Updating Crop Colors

  1. Update the desired RGB crop colors in src/icp/pollinator/src/pollinator/reclass/cdl_colormap.py
  2. To recolor the raster without running the reclassify script over again

    vagrant ssh worker
    cd /vagrant/src/icp/pollinator/src/pollinator/reclass/
    python recolor_cdl.py
  3. Update the app's colors and SVGs

    python /vagrant/scripts/colors/update.py

Beekeepers App

Beekeepers is a separate front-end app that takes advantage of the API infrastructure of the Pollination Mapper, but uses a new, modern tech stack. Discussion about its architecture can be found here.

The app can be viewed at http://localhost:8000/?beekeepers.

AWS Credentials

Raster data used by Beekeeper is stored and accessed from a private s3 bucket. To authenticate your requests, get your own IAM credentials and add them under an icp-bees profile to ~/.aws/credentials. Ensure your ~/.aws/credentials file has at least read permissions, else run chmod -R 644 ~/.aws. Provision your VM to mount the AWS credentials with Ansible.

To build the Beekeepers App, run:

$ ./scripts/beekeepers.sh build

For development with hot module reloading enabled, run:

$ ./scripts/beekeepers.sh start

Now any changes made to the front-end within src/icp/apps/beekeepers will be reflected immediately.

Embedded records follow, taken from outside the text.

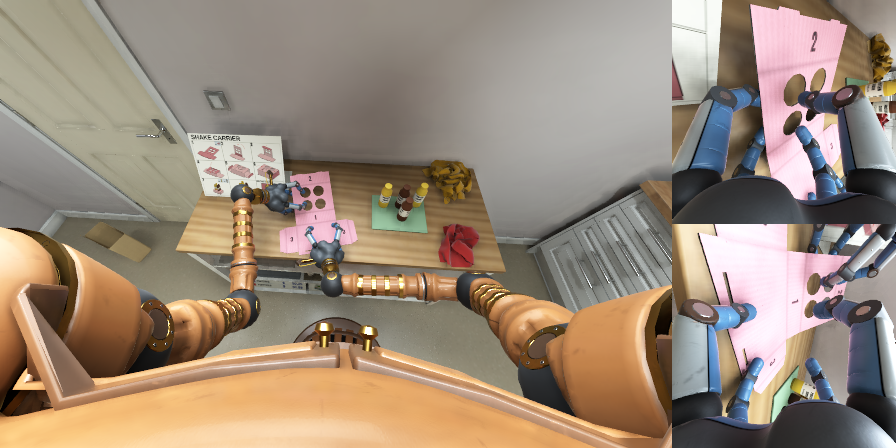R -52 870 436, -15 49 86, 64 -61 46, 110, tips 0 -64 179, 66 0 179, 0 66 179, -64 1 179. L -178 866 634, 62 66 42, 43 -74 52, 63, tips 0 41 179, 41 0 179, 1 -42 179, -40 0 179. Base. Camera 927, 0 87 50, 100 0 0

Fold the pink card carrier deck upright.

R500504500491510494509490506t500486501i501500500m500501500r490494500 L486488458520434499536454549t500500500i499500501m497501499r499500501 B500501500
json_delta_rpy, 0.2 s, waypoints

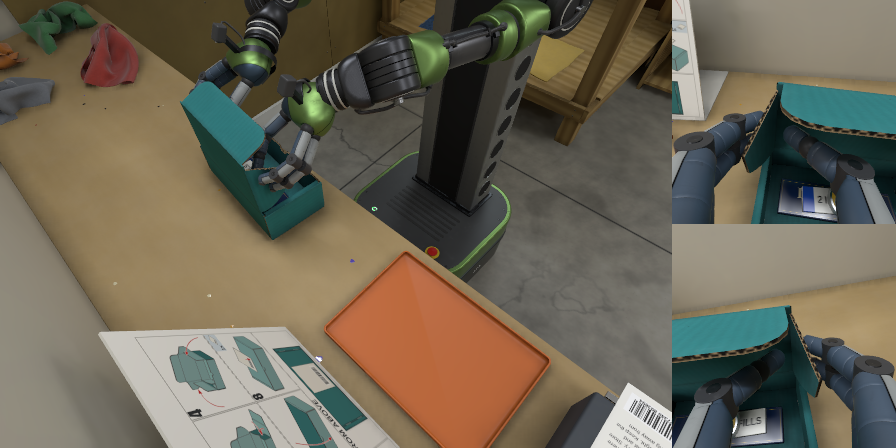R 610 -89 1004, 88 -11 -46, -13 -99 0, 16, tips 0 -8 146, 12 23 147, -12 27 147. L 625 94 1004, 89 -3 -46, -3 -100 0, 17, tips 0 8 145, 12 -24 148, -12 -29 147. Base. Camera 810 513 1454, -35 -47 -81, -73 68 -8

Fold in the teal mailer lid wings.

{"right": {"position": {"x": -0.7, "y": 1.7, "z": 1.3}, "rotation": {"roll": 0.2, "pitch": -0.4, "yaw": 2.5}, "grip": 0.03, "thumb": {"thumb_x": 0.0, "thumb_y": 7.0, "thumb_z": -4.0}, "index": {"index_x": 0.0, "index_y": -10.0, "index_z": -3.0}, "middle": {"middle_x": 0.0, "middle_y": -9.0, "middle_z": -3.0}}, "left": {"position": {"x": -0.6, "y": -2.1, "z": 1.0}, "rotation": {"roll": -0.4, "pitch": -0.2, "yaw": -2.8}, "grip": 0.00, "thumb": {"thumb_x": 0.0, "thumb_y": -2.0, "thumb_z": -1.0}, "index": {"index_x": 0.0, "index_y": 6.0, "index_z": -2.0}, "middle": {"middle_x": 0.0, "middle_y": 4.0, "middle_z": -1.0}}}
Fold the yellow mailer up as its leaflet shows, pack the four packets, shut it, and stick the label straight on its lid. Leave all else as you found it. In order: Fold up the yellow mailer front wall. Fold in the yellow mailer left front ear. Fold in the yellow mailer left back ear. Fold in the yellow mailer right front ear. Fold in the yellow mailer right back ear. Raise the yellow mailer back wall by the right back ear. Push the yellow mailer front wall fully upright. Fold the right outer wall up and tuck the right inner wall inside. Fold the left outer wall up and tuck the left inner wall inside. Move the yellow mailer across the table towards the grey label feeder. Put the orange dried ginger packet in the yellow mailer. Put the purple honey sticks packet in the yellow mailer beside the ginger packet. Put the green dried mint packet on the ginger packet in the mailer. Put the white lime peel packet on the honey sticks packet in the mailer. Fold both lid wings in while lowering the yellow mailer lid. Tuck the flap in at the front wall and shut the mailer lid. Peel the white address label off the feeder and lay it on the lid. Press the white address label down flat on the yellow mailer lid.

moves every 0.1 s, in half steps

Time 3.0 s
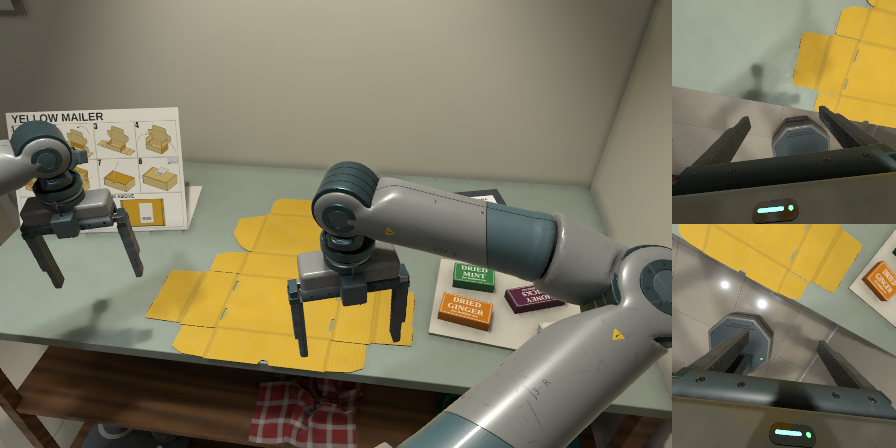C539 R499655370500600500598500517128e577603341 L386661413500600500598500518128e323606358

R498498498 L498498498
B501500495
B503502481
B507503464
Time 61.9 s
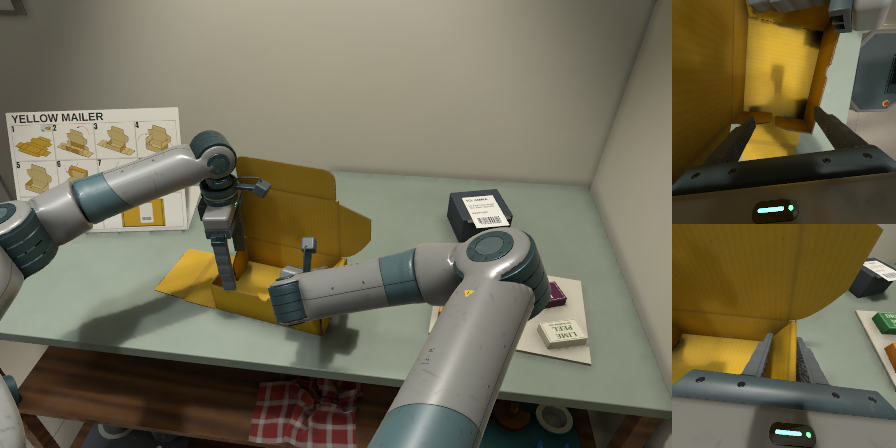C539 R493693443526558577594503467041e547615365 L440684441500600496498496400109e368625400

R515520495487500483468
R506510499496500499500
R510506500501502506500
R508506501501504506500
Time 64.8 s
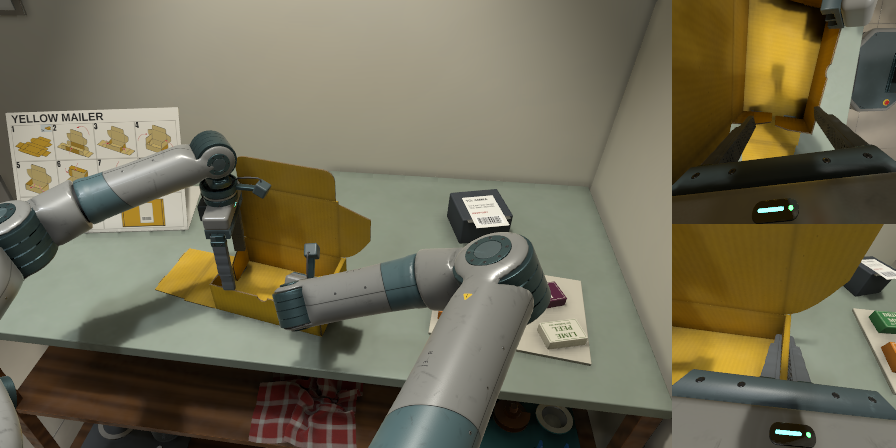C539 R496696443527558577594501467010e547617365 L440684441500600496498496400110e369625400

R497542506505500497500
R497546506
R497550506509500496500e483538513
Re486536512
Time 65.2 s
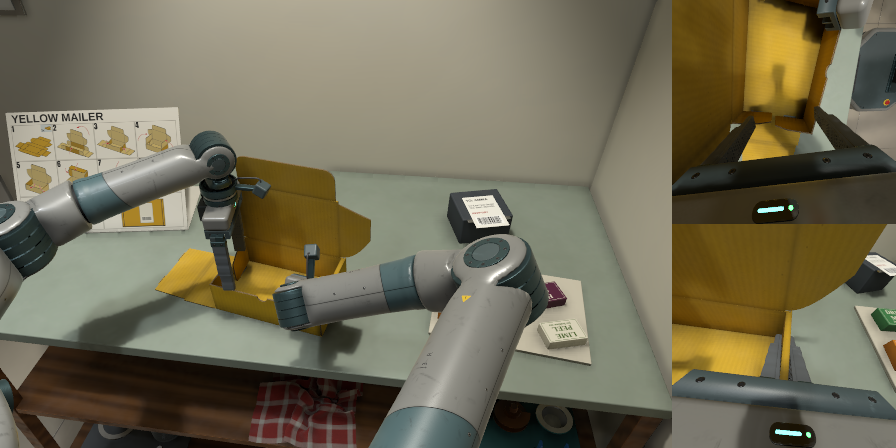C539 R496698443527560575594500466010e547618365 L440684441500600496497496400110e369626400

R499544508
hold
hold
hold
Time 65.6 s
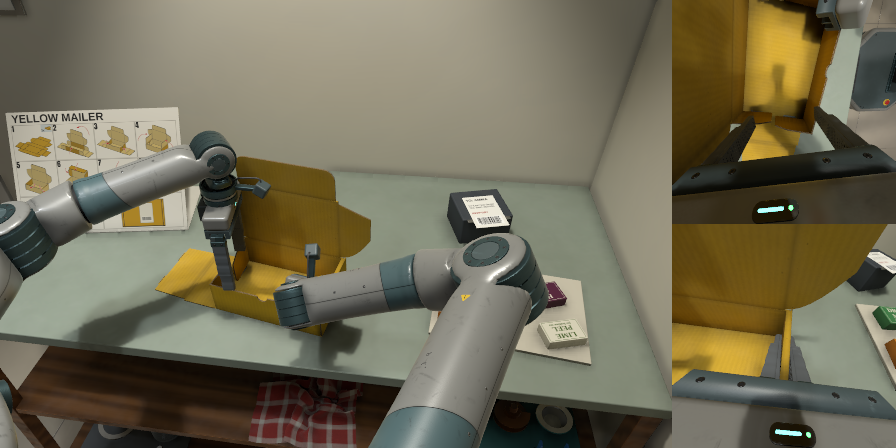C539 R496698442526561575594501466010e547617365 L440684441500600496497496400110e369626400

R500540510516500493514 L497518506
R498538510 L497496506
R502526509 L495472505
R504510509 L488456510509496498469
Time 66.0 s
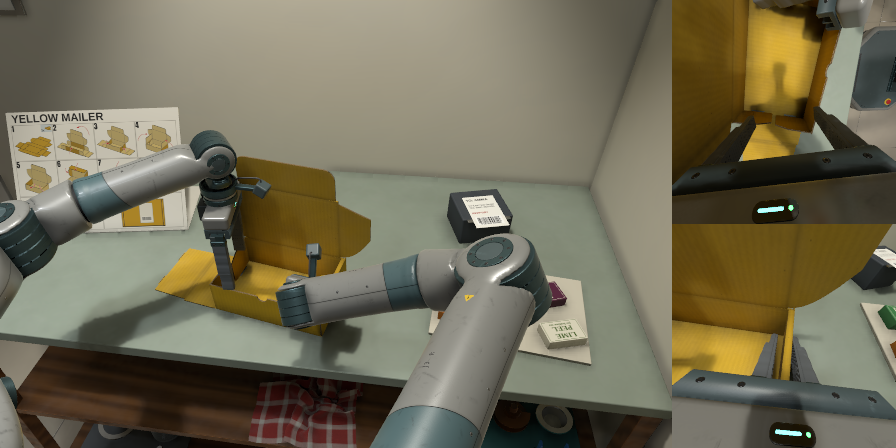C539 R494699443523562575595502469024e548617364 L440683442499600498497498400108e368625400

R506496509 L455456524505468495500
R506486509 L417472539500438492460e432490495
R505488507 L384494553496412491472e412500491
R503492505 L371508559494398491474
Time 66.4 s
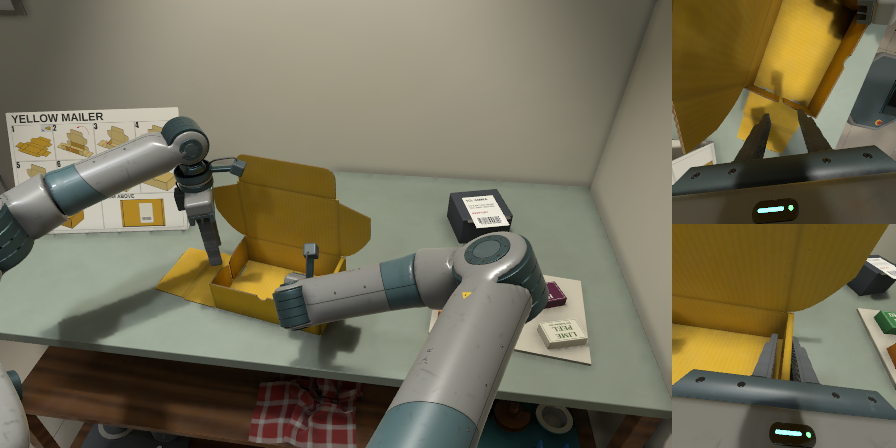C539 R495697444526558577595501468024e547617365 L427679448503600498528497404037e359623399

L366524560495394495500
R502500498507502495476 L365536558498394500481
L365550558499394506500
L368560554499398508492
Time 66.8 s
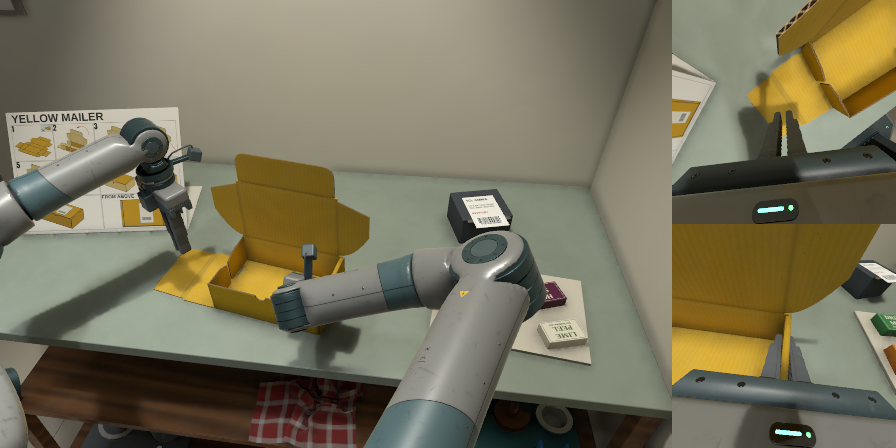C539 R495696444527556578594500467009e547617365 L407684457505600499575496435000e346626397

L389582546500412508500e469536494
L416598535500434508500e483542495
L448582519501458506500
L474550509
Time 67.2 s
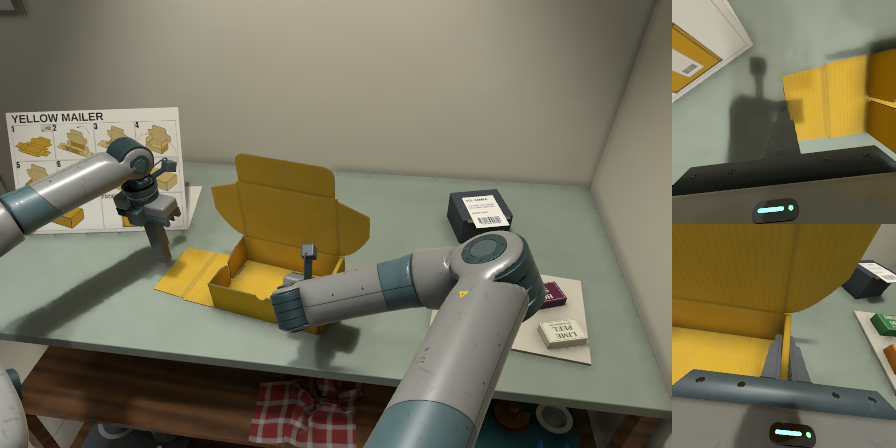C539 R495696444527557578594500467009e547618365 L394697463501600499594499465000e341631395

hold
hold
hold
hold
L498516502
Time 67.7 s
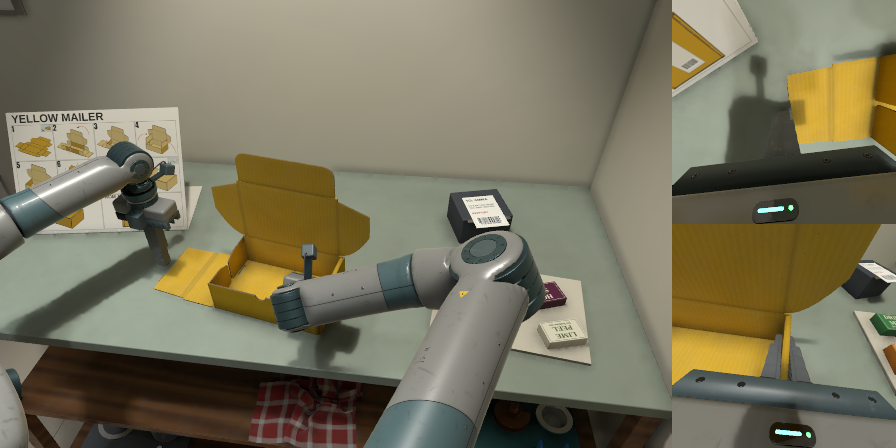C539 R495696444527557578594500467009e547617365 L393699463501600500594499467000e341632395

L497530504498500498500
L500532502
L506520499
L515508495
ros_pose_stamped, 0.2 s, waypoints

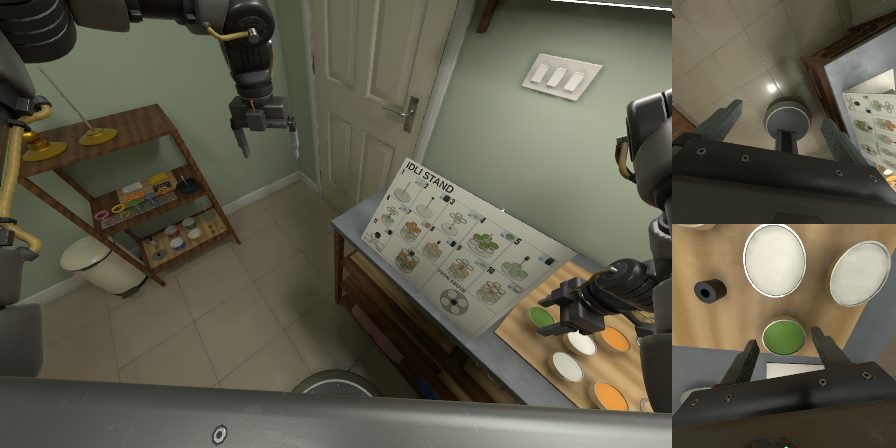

Note: After running start, build must be run again to enable the front-end. This is because the template reads the apps/beekeepers/.webpack.stats.json file to decide which JavaScript files to include, which are generated and stored in the static files directory with build. However, start serves those files from its own port, which is no longer active when it is shut down, so we must run build again to generate the static files.

The beekeepers.sh script just SSH's in to the app VM and runs yarn.sh, so it can take any yarn parameters.

Apiary Score raster layers

The raster data layers read by the application are hosted in the icp-bees AWS account and are used by dev, staging and production (there is only read-only access). The data layers are provided in pairs, one each at 3km and 5km focal operations. Additionally, each layer is provided per state and the file naming scheme represents this as:

[STATE_ABBR]_[INDICATOR]_[FORAGE_RADIUS].tif

This results in files named like PA_nesting_3km.tif.

In order to support multiple states that come as discrete files, a VRT per layer/radius pair has been created using the following steps:

gdalbuildvrt nesting_3km.vrt PA_nesting_3km.tif IL_nesting_3km.tif

A convenience script has been added to scripts/make-vrts.sh which contains the gdalbuildvrt commands used to generate the existing VRTs. It can be modified to regenerate with additional states in the future. Once a VRT has been created for each layer/radius, both VRT and tifs are uploaded to the data bucket under a folder indicating 3km or 5km.